Perfect, Except...
With Me
for more feels, listen to Hymn For the Missing by Red
read this slow so it lasts the whole song
wait for the lyrics before reading
~Tony's point of view~
We drove to the cliff and laid down on the top of the car.
"Ever think about having a family?" she asked me.
"Yeah, sometimes I do."
"Tony..."
"Yeah?"
"I'm pregnant."
I immediately sat up and gave her a hug. I'm going to be a father!
~next morning~
"I have to go to work, I'm sorry," she said.
"Okay, I love you..." I said as I gave her one last hug.
"I love you too," she said.
She drove off and I sat down on the couch.
A few hours later, Vic called.
me: hey man
Vic: hey
me: what's up?
Vic: some bad news. Bri got in a car accident.
me: what?! how?!
Vic: I don't know. I was just driving to Hime time's place and I saw her car.
me: thanks for telling me, I'm heading over right now.
Vic: it's by that bridge you two hang out a lot by except she crashed underneath.
me: thanks man. gotta go.
I got in my car and drove to the bridge. I saw her car and got out of mine. I ran over to her and they were putting her inside the ambulance. I climbed in, not caring whether or not they would let me.

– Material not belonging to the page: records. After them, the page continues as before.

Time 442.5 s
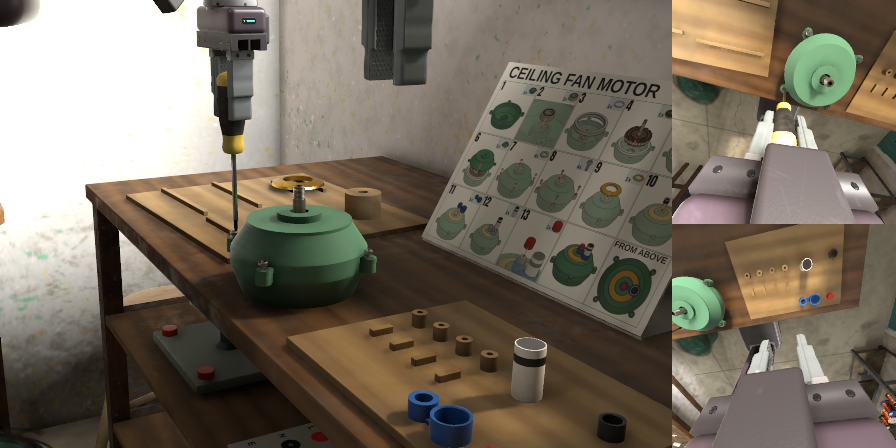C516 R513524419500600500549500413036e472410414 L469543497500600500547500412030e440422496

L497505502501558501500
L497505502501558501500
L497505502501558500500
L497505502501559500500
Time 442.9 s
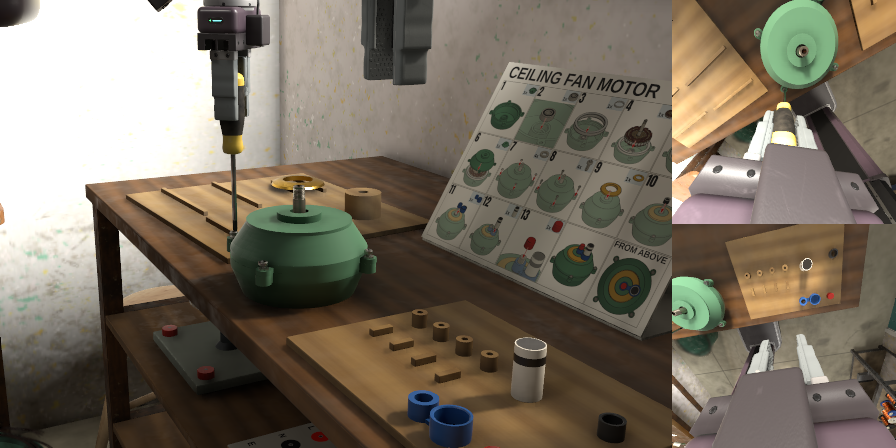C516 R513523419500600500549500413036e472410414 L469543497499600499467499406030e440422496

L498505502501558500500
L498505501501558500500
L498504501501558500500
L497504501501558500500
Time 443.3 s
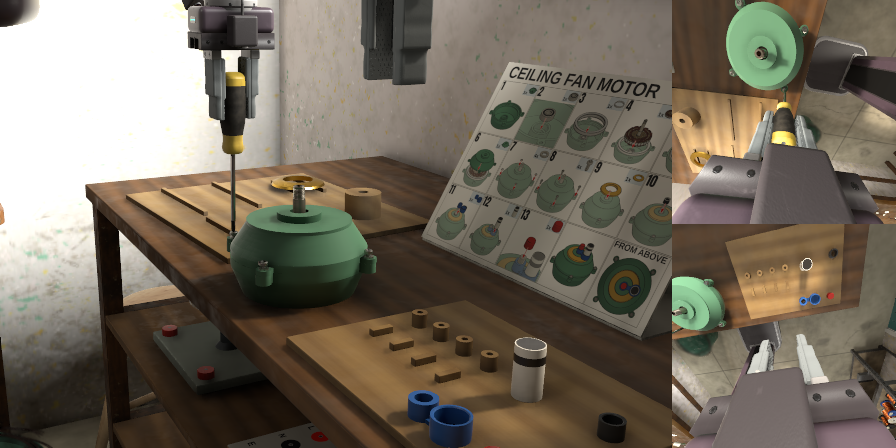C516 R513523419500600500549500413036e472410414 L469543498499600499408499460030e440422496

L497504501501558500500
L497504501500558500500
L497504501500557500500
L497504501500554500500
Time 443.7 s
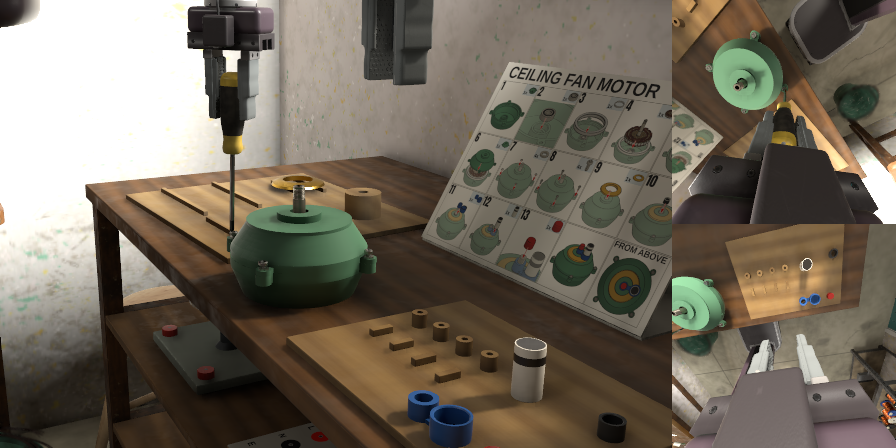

"No no no no no Bri, please be okay..." I whispered. She just laid there motionless. I couldn't even tell if she was breathing. "Baby please be okay..." I was crying now. She was my everything. "Will she be okay?" I asked aloud.
"Maybe, we don't know yet," someone answered. We were rushing to the hospital and they had put an oxygen mask on her.
~back at the hospital~
~wait until the chorus to read this part (Where are you now? Are you lost?)~
"She slipped into a coma. If she wakes up, she won't be awake for long. I'm sorry," the doctor said. I kneelt beside my girlfriend.
"Hey sunshine," I said trying a weak smile. "I love you. They said that if you wake up you won't be conscious for long. But I just want to tell you that I love you. And I always will."
There I sat for hours and hours. Clutching my girlfriend's hand. I kept mumbling things to her in hope she would hear but she didn't. What if she doesn't survive? Then what? All of our memories, all the hardships, everything; it won't be the same without her. Tears falling uncontrollably and whimpers begging her to wake up. I can't imagine a world without Bri.
It's been a long week and she's still unresponsive. I practically live there now. I never leave the room in case she wakes up. And today she did.
Her eyes slowly opened.
"Hey baby," I said. I pulled out the ring from my pocket.
"Hey," he said weakly.
"They said you won't be awake long so I'll just try to cram everything in. You complete me. I love you, I always will."
"I love you too, Tony."
"I know this is early, but will you marry me? Just to say I know you would've?"
"Yes!" she gasped at the sight. I slipped it on her. "Tony, it's beautiful."
"Not as beautiful as you," I said.
She was fading and she was fading fast. I started crying.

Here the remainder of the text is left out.